Once the AI develops a sophisticated world model, that world model will likely contain information about human values. This means that a key consideration in the a posteriori stage is how we can leverage that information to determine properties of the optimization target.

Examples

  • The Pointers Problem: We want the AI to optimize for the real world things that we care about, not just our evaluation of outcomes. In order to achieve that, we need to figure out the correspondence between latent variables of our world models and the real world variables that they represent. Formalizing this correspondence in the AI’s ontology is a prerequisite for translating our preferences into criteria about which real world outcomes are desirable

  • Ontology identification: The variables or even the structure of the world model might change as the AI receives new observations, which means that if our optimization target is expressed in terms of variables of the AI’s world model, then it needs to be robust against possible changes in the way that the AI represents the world.
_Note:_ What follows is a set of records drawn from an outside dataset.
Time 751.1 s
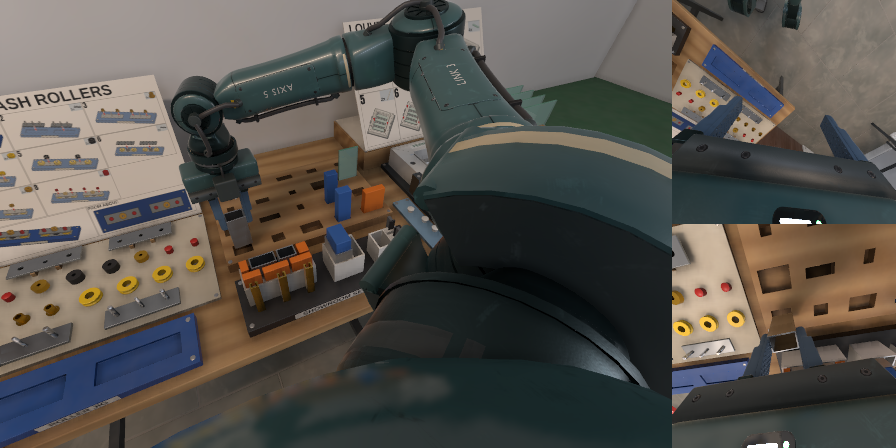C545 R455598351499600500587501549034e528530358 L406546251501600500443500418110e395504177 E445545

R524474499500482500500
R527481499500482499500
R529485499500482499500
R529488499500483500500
In other words, we need to figure out how to robustly “point” to things in the territory even when our maps can change over time

  • Simulated long reflection: In addition to translating our current values to the AI’s optimization target, we might also want to use AI’s to help us find our ideal values which we would endorse upon reflection. This will become more feasible if we can isolate a mechanistic model of humans from the AI’s world model and use that to simulate our reflection process

  • Active value learning: Science isn’t just about building models using existing observations, we also take actions or conduct experiments to gain new information about the domain we’re interested in. Given that the AI’s model of us can be imperfect, how can the AI ask the right questions/​choose the right actions to gain information about our values?
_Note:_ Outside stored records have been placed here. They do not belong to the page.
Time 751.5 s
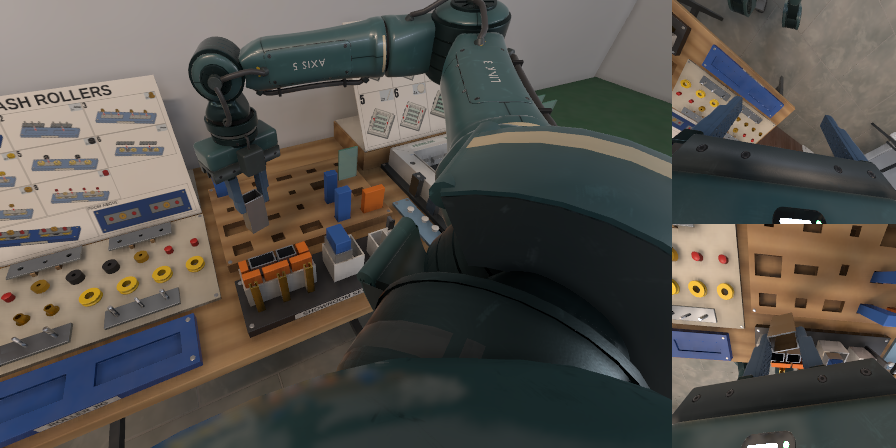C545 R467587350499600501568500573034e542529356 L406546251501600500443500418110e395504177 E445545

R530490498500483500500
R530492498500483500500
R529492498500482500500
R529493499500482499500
  • Type signatures and true names: In order to leverage information about human values using variables in the AI’s world model, we need to be able to locate them inside the world model and interpret them in the right ways. In other words, we need to understand the type signatures of concepts such as “values” or “agents”, so that we can look for structures in the AI’s world model which match that type signature, and decode those structures correctly

We get to observe the AI’s world model

The second limitation that’s lifted when the AI starts developing a world model is that we get to inspect the world model and gain information about the AI’s ontology. This means that in addition to the AI gaining a better understanding of our values, we can also become better at designing the targeting process ourselves by understanding the AI’s world model

Examples

  • Interpretability: If we can figure out the relationship between variables in the AI’s world model and the real-world things they correspond to, we can manually design the optimization target to point to the real world things we care about

    • This can be viewed as the dual of the pointers problem, where for interpretability we are figuring out the relationship between the AI’s world model and real world, while in the pointer’s problem we want the AI to understand the relationship between latent variables in human’s world model and real world variables

  • Accelerated reflection: Although simulated long reflection should be faster than our actual reflection process, it relies on a human model which may be inaccurate, causing possible deviations from our actual reflection process. This suggests that comparative advantages are present in both using the AI’s model of our minds for reflection & using our actual minds for reflection. We might want to combine the benefits from both using techniques such as debate, market making and cyborgism

Backpropagation

Our discussions mainly focused on considerations about the targeting process, but the targeting process is entangled with the world model and the general purpose search module. This means that we should backpropagate our desiderata for the targeting process to inform design decisions about the rest of the components. For instance, if we want our optimization target to be robust to ontology shifts, we should try to design world models which are capable of modeling the world at multiple levels of abstractions and explicitly representing the relationships between different levels.